格付け会社ムーディーズは10月5日に米国のデフォルトはないだろうとの予想を示し、現在の米格付けは「Aaa」、格付け見通しは「安定的」とした。イエレン米財務長官は債務上限が引き上げられなければ政府資金が10月18日に枯渇するとしており、米政府は10月15日に40億ドル、11月1日に140億ドル、11月15日に490億ドルの利払いがある。仮にムーディーズの楽観的判断が否定されてデフォルト発生となれば米国債は格下げされるが、デフォルトが長期化することはなく元の状況に早々に回復するだろうとみられている。

【60分足一目均衡表・サイクル分析】

【60分足一目均衡表・サイクル分析】

概ね3日から5日周期の短期的な高値・安値形成サイクルにおいては、9月30日夜高値を起点として弱気サイクル入りしたが、10月4日深夜安値からの反騰を継続して4日夜高値を上抜いたため、4日深夜安値を直近のサイクルボトムとして強気サイクル入りしたと思われる。30日夜高値を基準とすれば高値形成期は10月5日夜から7日夜にかけての間と想定されるので既に反落注意期にはあるが、111円台を維持するうちは上昇余地ありとして30日夜高値をもう一度試す流れと考える。ただし、111円割れからは下げ再開を警戒、10月4日深夜安値110.81円割れからは新たな弱気サイクル入りとして7日夜から11日深夜にかけての間への下落を想定する。

60分足の一目均衡表では10月5日夜の上昇で遅行スパンが好転、先行スパンも上抜いてきているので遅行スパン好転中の高値試し優先とみる。ただし先行スパン転落からは下げ再開と仮定して遅行スパン悪化中の安値試し優先へ切り替える。

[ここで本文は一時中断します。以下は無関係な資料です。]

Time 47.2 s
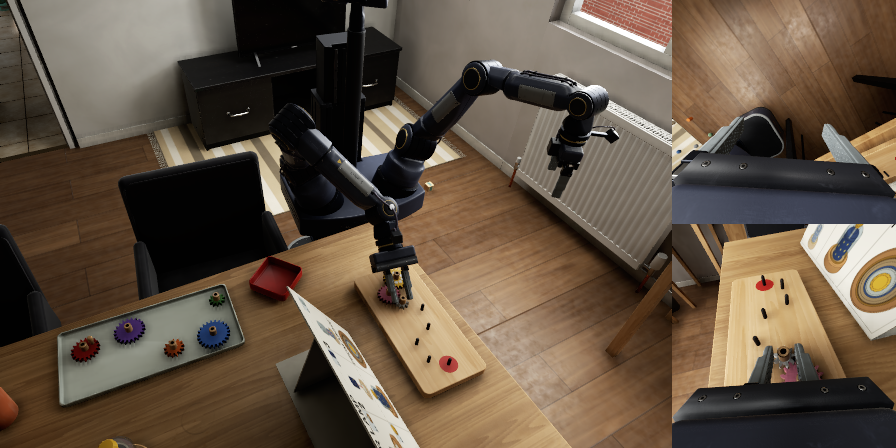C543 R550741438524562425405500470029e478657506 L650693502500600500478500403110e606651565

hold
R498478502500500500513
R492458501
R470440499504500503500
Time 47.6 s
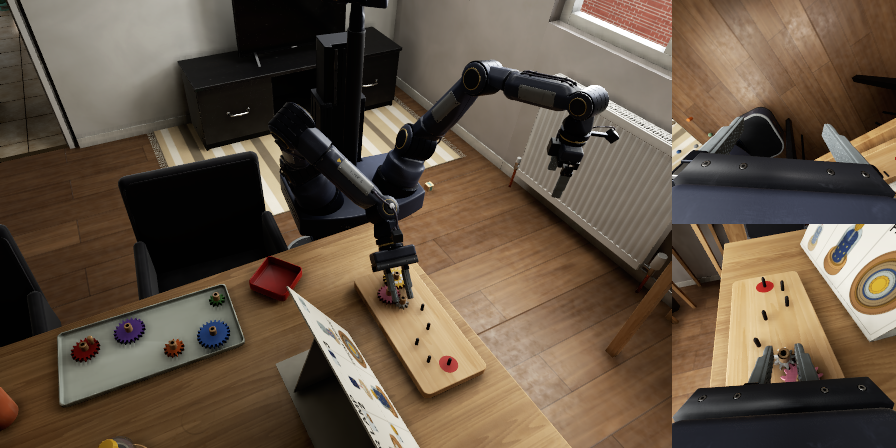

60分足の相対力指数は5日夜の上昇で70ポイントを超えた後も60ポイント以上で推移しているのでまだ上昇余地ありとするが、5日深夜高値を超える際に指数のピークが切り下がる弱気逆行がみられる場合は反落開始を警戒し、50ポイント割れからは下げ再開とみる。

以上を踏まえて当面のポイントを示す。
(1)当初、111.00円を下値支持線、111.75円を上値抵抗線とする。
(2)111円台を維持するうちは上昇余地ありとし、111.75円超えからは112円を試すとみる。112円前後は反落警戒とし、9月30日夜高値とのダブルトップ形成からの下落注意とみる。112円を超えてさらに続伸してゆくには週末の米雇用統計を強気で通過する必要があると考える。
(3)111円割れからは10月4日深夜安値110.81円試しとし、底割れからは110円台前半(110.50円から110.00円)を試すとみる。110.25円以下は反発注意とするが、111円を割り込んでの推移なら7日も安値試しへ向かいやすいとみる。

【当面の主な予定】

10/6(水)
休場 中国
10:00 (NZ) ニュージーランド中銀 政策金利 (現行 0.25%、予想 0.50%)
15:00 (独) 8月 製造業新規受注 前月比 (7月 3.4%、予想 -2.1%)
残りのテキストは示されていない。